At the start in Chalon-sur-Saône, Evenepoel was again at the centre of attention, discussing the UCI’s decision to ban his ‘Head Sock’ time trial helmet and clarifying his comments about former teammate Tim Declercq following the previous day’s team time trial.

For another young Belgian, meanwhile, that effort had marked the end of Paris-Nice. Arnaud De Lie (Lotto-Dstny), still suffering from his crash at Le Samyn last week, was a non-starter on Wednesday along with his compatriot Oliver Naesen (Decathlon-AG2R La Mondiale).

Once the race got underway, another man with designs on the Classics began to struggle, and a clearly ill Michael Matthews (Jayco-AlUla) abandoned after a frantic opening hour of race.

By that point, the day’s early break had taken shape, with Jasper De Buyst (Lotto-Dstny), Stefan Bissegger (EF Education-EasyPost), Christian Scaroni (Astana Qazaqstan) and Mathieu Burgaudeau (TotalEnergies) forging clear after the category 2 Côte du Mont-Saint-Vincent.

The quartet struck up a decent working alliance, building a maximum lead just shy of four minutes before the UAE Team Emirates squad of race leader McNulty set about policing affairs in earnest at the head of the peloton.

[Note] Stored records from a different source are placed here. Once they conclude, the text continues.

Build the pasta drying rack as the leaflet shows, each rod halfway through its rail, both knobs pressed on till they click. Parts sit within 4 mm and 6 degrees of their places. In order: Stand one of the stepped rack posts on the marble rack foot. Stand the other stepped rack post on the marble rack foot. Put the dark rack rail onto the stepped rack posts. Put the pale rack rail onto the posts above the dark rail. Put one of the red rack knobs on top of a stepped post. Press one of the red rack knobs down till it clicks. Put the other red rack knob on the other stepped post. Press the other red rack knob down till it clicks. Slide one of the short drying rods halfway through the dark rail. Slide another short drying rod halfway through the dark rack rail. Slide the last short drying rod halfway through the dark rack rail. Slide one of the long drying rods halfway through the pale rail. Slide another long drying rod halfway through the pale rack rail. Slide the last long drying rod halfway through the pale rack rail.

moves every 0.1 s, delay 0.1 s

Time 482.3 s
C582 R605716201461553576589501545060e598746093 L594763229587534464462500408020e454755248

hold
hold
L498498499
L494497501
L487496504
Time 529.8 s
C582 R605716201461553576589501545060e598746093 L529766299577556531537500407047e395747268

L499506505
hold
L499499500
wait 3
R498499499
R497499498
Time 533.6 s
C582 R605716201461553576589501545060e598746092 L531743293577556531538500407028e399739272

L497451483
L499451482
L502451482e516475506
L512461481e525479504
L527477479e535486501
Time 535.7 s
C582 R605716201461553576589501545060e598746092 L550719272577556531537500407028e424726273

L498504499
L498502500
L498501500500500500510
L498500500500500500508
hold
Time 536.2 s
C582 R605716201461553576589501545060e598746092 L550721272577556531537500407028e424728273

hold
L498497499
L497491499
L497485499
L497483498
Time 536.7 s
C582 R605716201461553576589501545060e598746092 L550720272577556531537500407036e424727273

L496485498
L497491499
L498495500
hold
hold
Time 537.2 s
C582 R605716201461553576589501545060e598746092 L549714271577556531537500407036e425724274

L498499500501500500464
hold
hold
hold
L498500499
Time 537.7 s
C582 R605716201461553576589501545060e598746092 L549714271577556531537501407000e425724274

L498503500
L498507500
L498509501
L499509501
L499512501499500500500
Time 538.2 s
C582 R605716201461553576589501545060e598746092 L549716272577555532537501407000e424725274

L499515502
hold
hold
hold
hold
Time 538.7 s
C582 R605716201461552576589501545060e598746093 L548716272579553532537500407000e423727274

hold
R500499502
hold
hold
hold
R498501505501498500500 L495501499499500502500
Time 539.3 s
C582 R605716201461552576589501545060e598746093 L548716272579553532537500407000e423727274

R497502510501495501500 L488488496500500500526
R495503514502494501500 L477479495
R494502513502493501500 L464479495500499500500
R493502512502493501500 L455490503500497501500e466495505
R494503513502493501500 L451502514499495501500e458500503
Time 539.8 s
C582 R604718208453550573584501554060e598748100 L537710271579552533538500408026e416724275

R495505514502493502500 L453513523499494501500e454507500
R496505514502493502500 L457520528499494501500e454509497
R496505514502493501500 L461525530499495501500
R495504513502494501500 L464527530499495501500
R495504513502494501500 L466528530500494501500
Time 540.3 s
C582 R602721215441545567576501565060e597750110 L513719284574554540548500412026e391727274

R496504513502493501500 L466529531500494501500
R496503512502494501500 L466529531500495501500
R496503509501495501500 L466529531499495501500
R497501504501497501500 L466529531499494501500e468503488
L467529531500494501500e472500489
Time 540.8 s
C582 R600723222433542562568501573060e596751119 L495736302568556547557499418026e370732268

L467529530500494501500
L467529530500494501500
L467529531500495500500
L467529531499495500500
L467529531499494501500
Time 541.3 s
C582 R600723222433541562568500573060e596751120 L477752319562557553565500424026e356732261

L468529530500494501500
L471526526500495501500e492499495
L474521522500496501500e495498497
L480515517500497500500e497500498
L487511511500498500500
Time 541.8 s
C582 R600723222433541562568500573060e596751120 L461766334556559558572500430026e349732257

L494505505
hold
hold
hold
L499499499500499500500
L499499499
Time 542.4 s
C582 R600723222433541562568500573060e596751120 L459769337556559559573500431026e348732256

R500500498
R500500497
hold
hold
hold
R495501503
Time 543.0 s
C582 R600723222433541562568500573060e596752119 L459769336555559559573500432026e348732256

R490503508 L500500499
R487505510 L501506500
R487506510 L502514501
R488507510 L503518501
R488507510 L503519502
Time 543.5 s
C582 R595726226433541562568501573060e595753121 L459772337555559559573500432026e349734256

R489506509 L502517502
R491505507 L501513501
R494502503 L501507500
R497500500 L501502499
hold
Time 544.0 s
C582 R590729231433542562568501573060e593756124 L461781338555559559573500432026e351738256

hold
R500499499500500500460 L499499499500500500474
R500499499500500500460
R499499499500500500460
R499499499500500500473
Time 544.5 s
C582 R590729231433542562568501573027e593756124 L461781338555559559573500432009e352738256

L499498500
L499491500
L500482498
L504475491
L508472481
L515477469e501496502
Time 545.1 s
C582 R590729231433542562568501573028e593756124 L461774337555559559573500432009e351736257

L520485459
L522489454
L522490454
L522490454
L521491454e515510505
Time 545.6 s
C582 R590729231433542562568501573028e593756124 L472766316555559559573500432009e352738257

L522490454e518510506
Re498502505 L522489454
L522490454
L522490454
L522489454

The brisk pace and the rugged terrain of the Beaujolais combined to see the break’s lead gradually shrink after the Col de Boubo and Côte de Vauxrenard, while the reinforcements provided by Bora-Hansgrohe at the head of the bunch were a clear indication of Roglič’s ambitions. “Every day is a GC day, eh,” he had shrugged at the start.

The break fragmented definitively on the category 2 Col de Durbize, where Scaroni pressed on alone, but the peloton was closing in rapidly by the time the race made the first of two ascents of Mont Brouilly.

Indeed, the bunch would split on the descent of Mont Brouilly under Bora’s forcing, with João Almeida among those briefly caught out, and the intensity continued until the intermediate sprint at Régnié-Durette with 32km to go, where Evenepoel out-kicked Roglič and Laurence Pithie (Groupama-FDJ) to the maximum six seconds.

Despite losing Marc Soler, UAE Team Emirates took over the reins on the day’s toughest climb, the category 1 Col du Fût d’Avenas, but the race took on a different tenor with a shade over 3km to the summit, Evenepoel dispatched his Soudal-QuickStep team to work on the front.

Shortly afterwards, Vervaeke went on the attack with Plapp on his wheel, and the Australian pressed on alone shortly afterwards, building a lead of 20 seconds over the reduced peloton.

The yellow jersey group began to fragment on the upper portion of the climb, with Buitrago bridging across to the Australian, while David Gaudu (Groupama-FDJ), a faller 800 metres or so from the summit, was forced into a desperate and ultimately forlorn chase to make it back up to Evenepoel et al.

When Plapp and Buitrago crested the summit with 12 seconds in hand on the chasers, it looked as though the race would be knitted back together ahead of the final haul up Mont Brouilly. Bora, UAE, Ineos and Soudal-QuickStep all had riders in the front group, but that served only to make each squad a touch more reluctant to commit to the chase.

“We had the jersey so they were going to look to us,” McNulty said. “But there’s more than us trying to win the stage or the GC.”